Polish parliament takes step toward liberalising abortion laws

  • World
  • Friday, 12 Apr 2024

FILE PHOTO: Polish Minister for Equality Katarzyna Kotula speaks during a debate on liberalizing access to abortion at the Polish parliament, in Warsaw, Poland April 11, 2024. Slawomir Kaminski/Agencja Wyborcza.pl via REUTERS/File Photo

WARSAW (Reuters) - Poland's parliament sent four bills on liberalising abortion laws to a special bipartisan committee for consideration, voting results showed, a sign of cooperation between ruling coalition parties despite deep divisions over the matter.

"We promised to stop bickering and we kept our word ... We did it out of respect for democracy and concern for the durability of the coalition. Now we leave the fate of these bills in the hands of the committee members," parliament speaker Szymon Holownia wrote on X after Friday's vote.

Women's rights are high on the agenda in Poland, which under the previous nationalist government introduced a near-total ban on abortion in 2021, embedding conservative social values in law during its eight-year rule.

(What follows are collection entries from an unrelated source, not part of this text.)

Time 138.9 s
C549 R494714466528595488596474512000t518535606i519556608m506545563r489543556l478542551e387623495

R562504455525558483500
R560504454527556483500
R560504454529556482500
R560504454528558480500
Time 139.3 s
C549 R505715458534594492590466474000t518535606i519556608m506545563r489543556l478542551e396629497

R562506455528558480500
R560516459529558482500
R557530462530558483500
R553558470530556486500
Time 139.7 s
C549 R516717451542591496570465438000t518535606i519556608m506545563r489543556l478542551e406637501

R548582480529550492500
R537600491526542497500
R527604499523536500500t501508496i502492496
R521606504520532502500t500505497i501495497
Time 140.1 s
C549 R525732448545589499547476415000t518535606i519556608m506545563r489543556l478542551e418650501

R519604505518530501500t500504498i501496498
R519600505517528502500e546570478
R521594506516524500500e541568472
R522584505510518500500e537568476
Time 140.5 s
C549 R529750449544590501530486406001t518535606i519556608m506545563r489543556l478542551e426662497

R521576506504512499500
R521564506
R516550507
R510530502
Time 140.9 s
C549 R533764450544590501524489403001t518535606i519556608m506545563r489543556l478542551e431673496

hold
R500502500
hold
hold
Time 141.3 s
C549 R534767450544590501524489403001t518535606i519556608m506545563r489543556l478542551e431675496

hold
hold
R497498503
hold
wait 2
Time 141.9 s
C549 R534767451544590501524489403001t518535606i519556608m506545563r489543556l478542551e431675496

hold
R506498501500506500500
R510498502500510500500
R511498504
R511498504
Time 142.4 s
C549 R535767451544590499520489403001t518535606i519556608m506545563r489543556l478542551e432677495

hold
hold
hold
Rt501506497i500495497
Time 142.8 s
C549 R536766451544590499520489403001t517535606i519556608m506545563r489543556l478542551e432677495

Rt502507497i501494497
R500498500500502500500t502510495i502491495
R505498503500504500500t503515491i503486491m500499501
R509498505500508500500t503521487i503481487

Since winning election in October, Prime Minister Donald Tusk's broad coalition encompassing the moderate left and right has reinstated public funding for in-vitro fertilisation and voted to change rules on access to emergency contraception.

However, the issue of abortion remains divisive, resulting in the three coalition parties presenting four bills on the matter: two allowing terminations without restrictions until 12 weeks of pregnancy and one de-penalising the procedure.

The fourth bill, proposed by Holownia's Christian democratic Third Way party, reinstates the right to abortion in cases of foetal abnormalities, returning to the situation before a 2020 constitutional court ruling banned such procedures.

Under existing law, abortion is legal only in the case of rape, incest or a danger to the woman's health or life.

The four bills will now be debated by the special parliamentary commission. It is not clear how long the work may take, but some lawmakers have suggested it could be until a new president is elected next year.

It is widely expected that current President Andrzej Duda, a conservative ally of the former ruling Law and Justice (PiS) party, would veto any changes to abortion legislation.